Per tornare agli anni “cometini” (come definisce anche Mimì gli artisti che giungono in galleria) entre deux guerres, la galleria viene chiusa nel 1938 dopo la promulgazione delle leggi razziali. Il tempo pare rabbuiarsi, invece de Libero fonda con Falqui “Beltempo”, almanacco annuale delle lettere e delle arti in cui non compare una unica classe, ma «pittori scultori poeti»: senza alcuna virgola a separarli, senza ostacolo alcuno a separarne le arti: «Una pittura una scultura una poesia esistono: e, ci puntiamo sopra, fanno il nuvolo e il bel tempo, spente ormai in Europa tante altre faci. In un domani, non lontano, a riconoscerlo non saremo soltanto noi, d’Italia». Eppure fuori impazza la guerra, è il 1942, e questi pittori scultori poeti pensano soltanto all’arte, oppongono soltanto l’arte alle armi, devono contrapporre la bellezza alla devastazione. In questo trambusto sorprende la lucidità, la guerra che è mondiale ma è anzitutto continentale crea una idea di Europa da ricostruire, e sconforta pensare alla pochezza dei giorni nostri.

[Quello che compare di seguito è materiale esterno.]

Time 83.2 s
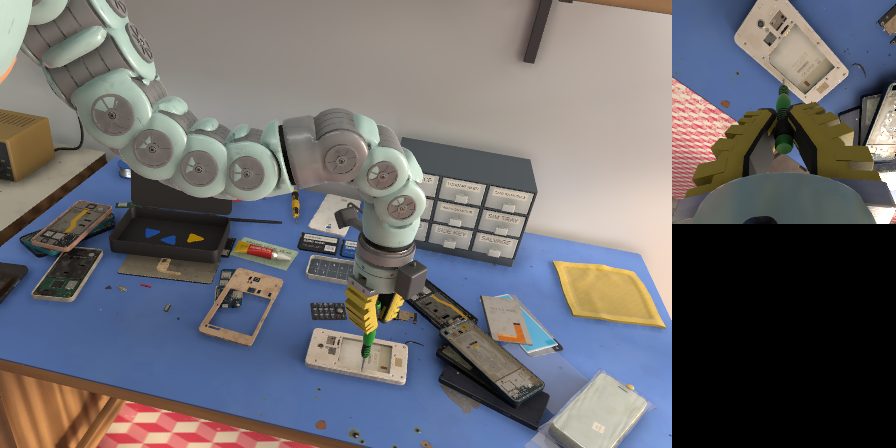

La Cometa, come scrisse il poeta, artista e biblista Emilio Villa aveva «dettato legge nelle Biennali veneziane come nelle Quadriennali» perché vi erano avvenuti «i fatti più significativi, le indicazioni più precise della pittura italiana contemporanea». Vi erano avvenuti, al contempo, anche i fatti più intimi, le amicizie più preziose e irrecuperabili, i furori più amorevoli e i gesti d’affetto e le separazioni più strazianti. Il 6 maggio 1952 muore Alberto Savinio, «il più intelligente di tutti» lo definisce de Libero nel suo diario, commosso fino alle lacrime («ho singhiozzato a lungo contro la parete, era da tempo che non lo facevo») per un’amicizia che «non è soltanto un’esigenza del cuore, è anche una conquista della mente, una gratitudine senza fine». Ci auguriamo che anche Roma possa essere grata a un uomo come de Libero, poeta in cerca di ordigni bellici da far brillare in spazi sicuri, in una galleria d’arte romana per esempio.